Skąd pomysł na taki projekt?

- Zaczęliśmy rozmawiać o tym projekcie półtora roku temu. Rok temu dowiedzieliśmy się, że istnieje już napisany balet, a jego libretto Agaty Wieczyńskiej-Krawiec dostało nagrodę w konkursie na libretto baletu dla dzieci w wieku od 7 do 12 lat, organizowanym przez Stowarzyszenie Autorów ZAiKS - opowiada Karolina Garbacik, choreograf spektaklu "Brakujące ogniwo" i dyrektor Niepublicznej Szkoły Sztuki Tańca.

I dodaje: - Spektakl łączący balet z muzyką na żywo był marzeniem dyrygenta Kazimierza Dąbrowskiego. Chciał, żeby stworzyć spektakl baletowy z prawdziwego zdarzenia. Kiedy ustaliliśmy, że możemy zrealizować taki projekt, zaczęliśmy szukać. Kazimierz Dąbrowski znalazł Annę Marię Huszczę, czyli kompozytorkę, która napisała muzykę do baletu.

Karolina Garbacik nie ukrywa, że pierwotnie zastanawiali się nad odtworzeniem innego, starszego spektaklu.

- Odeszliśmy jednak od tego pomysłu i zaczęliśmy szukać czegoś, co będzie nowe. Udało nam się znaleźć "Brakujące ogniowo". W Białymstoku jest polska prapremiera tej produkcji - tłumaczy decyzję.

Co było najtrudniejsze w tym projekcie?

- Najtrudniej było doprowadzić do tego, by go zrealizować - przyznaje Kazimierz Dąbrowski, dyrygent Orkiestry Symfonicznej Zespołu Szkół Muzycznych im. J. Paderewskiego. - Wcześniej w Białymstoku nigdy nie doszło do wystawienia baletu w pełnej formie tanecznej z akompaniamentem orkiestry na żywo. Pierwszy raz mamy nasz balet i naszą orkiestrę - to taki lokalny rys i to jest najcenniejsze.
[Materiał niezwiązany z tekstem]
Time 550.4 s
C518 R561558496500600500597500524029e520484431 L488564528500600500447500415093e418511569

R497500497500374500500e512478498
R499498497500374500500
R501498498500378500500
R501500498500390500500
Piękna opowieść o przyjaźni

"Brakujące ogniwo" to spektakl muzyczno-taneczny opowiadający o spotkaniu dwóch dziewczynek o skrajnie różnych charakterach, które szybko przekształca się w przymusową znajomość, a następnie, za sprawą wspólnej przygody, w piękną przyjaźń. To także opowieść o pokonywaniu strachu, walce z lękiem i o tym, dlaczego warto jest ze sobą współdziałać, zauważając to, co nas łączy, a nie to, co nas dzieli.

- Dla biorących udział w projekcie uczniów najciekawsze jest to, że grają postaci. Muszą kreować role. To jest dla nich zupełną nowością – muszą być nie tylko tancerzami, ale i aktorami - podkreśla Karolina Garbacik.
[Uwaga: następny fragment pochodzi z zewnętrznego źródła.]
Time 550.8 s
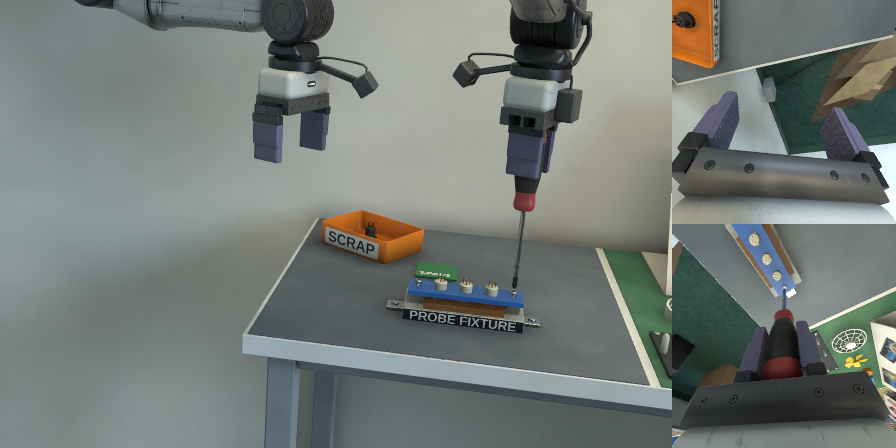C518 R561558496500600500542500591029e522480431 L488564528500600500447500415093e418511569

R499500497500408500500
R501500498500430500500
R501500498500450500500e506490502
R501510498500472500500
Weronika Juchimiuk, która gra Olę, jedną z głównych postaci, wyznaje: - Ta historia jest bardzo prawdziwa, dopasowana do naszego życia. Czasem są pewne spory, ale potem można mieć bardzo dobrą relację. Te postacie są bardzo dobrze dopasowane do naszych charakterów

Jaka jest Ola?

- Jest gwiazdą klasową, która jest otwarta na nowe możliwości. Poza tym ciekawska i złośliwa - mówi Weronika.

Z kolei Zuzanna Burak wciela się w drugą dziewczynkę o imieniu Tosia.

- To raczej niezdara, która wszystkiego się boi. Jest bardzo nieśmiała i skryta - opowiada.

W spektaklu występuje również Natalia Gawryluk, która wciela się w kilka ról.

- Gram jedną z uczennic w szkole. Występuję także w wesołym śnie, który później zamienia się w koszmar. Tańczę również jako Gwiazda - wyjaśnia.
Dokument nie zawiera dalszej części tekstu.